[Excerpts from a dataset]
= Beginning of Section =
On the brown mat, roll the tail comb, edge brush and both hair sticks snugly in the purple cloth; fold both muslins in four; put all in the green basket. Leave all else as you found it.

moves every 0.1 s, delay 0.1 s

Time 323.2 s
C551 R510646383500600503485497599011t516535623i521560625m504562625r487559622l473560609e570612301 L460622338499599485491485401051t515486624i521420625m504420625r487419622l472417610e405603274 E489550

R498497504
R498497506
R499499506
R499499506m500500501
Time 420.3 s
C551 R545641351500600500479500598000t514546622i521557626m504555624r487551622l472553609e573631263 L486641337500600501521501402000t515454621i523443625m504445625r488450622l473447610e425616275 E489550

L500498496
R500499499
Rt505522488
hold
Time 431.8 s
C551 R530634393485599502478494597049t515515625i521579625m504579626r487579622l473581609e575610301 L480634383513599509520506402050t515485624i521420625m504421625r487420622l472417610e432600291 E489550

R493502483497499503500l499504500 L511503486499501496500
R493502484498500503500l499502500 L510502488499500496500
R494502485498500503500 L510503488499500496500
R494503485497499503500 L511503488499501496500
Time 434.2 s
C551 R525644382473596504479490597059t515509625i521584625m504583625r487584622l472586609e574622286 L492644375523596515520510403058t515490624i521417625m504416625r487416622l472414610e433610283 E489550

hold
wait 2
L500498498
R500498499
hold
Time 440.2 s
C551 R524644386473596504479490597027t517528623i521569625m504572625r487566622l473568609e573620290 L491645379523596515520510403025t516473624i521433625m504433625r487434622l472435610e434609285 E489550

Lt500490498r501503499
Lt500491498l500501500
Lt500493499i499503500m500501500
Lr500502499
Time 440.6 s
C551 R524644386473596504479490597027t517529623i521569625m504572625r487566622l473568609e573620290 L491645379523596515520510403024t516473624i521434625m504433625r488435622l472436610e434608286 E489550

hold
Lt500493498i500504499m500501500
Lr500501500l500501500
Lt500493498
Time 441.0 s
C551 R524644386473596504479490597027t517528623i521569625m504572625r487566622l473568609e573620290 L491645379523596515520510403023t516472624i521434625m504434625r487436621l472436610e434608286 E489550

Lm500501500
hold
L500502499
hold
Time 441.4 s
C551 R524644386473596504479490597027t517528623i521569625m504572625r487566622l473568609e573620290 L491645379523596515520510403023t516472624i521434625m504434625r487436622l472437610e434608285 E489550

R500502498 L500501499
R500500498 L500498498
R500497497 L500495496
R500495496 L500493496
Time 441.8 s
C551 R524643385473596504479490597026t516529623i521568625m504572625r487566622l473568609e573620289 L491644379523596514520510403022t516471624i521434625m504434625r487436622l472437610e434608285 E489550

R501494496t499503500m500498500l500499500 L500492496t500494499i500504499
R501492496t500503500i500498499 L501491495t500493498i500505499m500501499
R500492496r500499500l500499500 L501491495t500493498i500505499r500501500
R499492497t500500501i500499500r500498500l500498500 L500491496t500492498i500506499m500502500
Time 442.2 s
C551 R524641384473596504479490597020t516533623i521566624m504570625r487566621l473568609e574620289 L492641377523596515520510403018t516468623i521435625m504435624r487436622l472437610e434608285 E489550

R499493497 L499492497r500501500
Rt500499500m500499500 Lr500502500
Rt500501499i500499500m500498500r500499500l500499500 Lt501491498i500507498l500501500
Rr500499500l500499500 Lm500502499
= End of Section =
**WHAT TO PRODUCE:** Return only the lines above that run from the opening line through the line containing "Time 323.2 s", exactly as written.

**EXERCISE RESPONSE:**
On the brown mat, roll the tail comb, edge brush and both hair sticks snugly in the purple cloth; fold both muslins in four; put all in the green basket. Leave all else as you found it.

moves every 0.1 s, delay 0.1 s

Time 323.2 s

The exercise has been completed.